After decades of lukewarm acknowledgement of the industry, Canada’s current Liberal government came out with increasing unequivocal support for nuclear energy in the past several years, citing the important role it will play in pushing back GHG emissions and climate change. The support has included investment in research, education and development as well as tax credits and loan guarantees helping to spur investment.
Internationally, Canada has been a major presence in OECD Nuclear Energy Agency (NEA) nation-to-nation collaboration, including an OECD-NEA led initiative where more than 20 countries signed on to triple nuclear by 2050.

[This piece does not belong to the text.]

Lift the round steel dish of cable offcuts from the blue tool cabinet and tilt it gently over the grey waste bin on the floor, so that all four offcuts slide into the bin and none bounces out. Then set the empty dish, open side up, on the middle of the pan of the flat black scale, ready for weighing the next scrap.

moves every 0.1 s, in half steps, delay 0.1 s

As well, Canada has worked bilaterally with both the United States and the United Kingdom on various initiatives to further advance areas like regulation and fuel security. In part, the strengthening of Canadian nuclear policy can be attributed to the US Inflation Reduction Act and new opportunities for nuclear investment south of the border.
A key file to watch right now is Canada’s siting of a repository for spent fuel waste. The organisation tasked with this, the Nuclear Waste Management Organization, has been working through a consent-based process with communities for more than a decade. Site selection is anticipated by year’s end. In 2023, the federal government also announced plans to move forward with strategy development for permanent disposal of the country’s low and intermediate level waste. Well understood and supported waste management is considered a key enabler of the country’s new nuclear programmes.
Canada is set for an election within the next year and the industry will be watching to see whether there is a change in government, and if so, a change in direction. On the latter, the hope is the feds, of whatever stripe, will stay the course. And, because of the over-sized influence of the US, the same can likely be said for the November 2024 US election.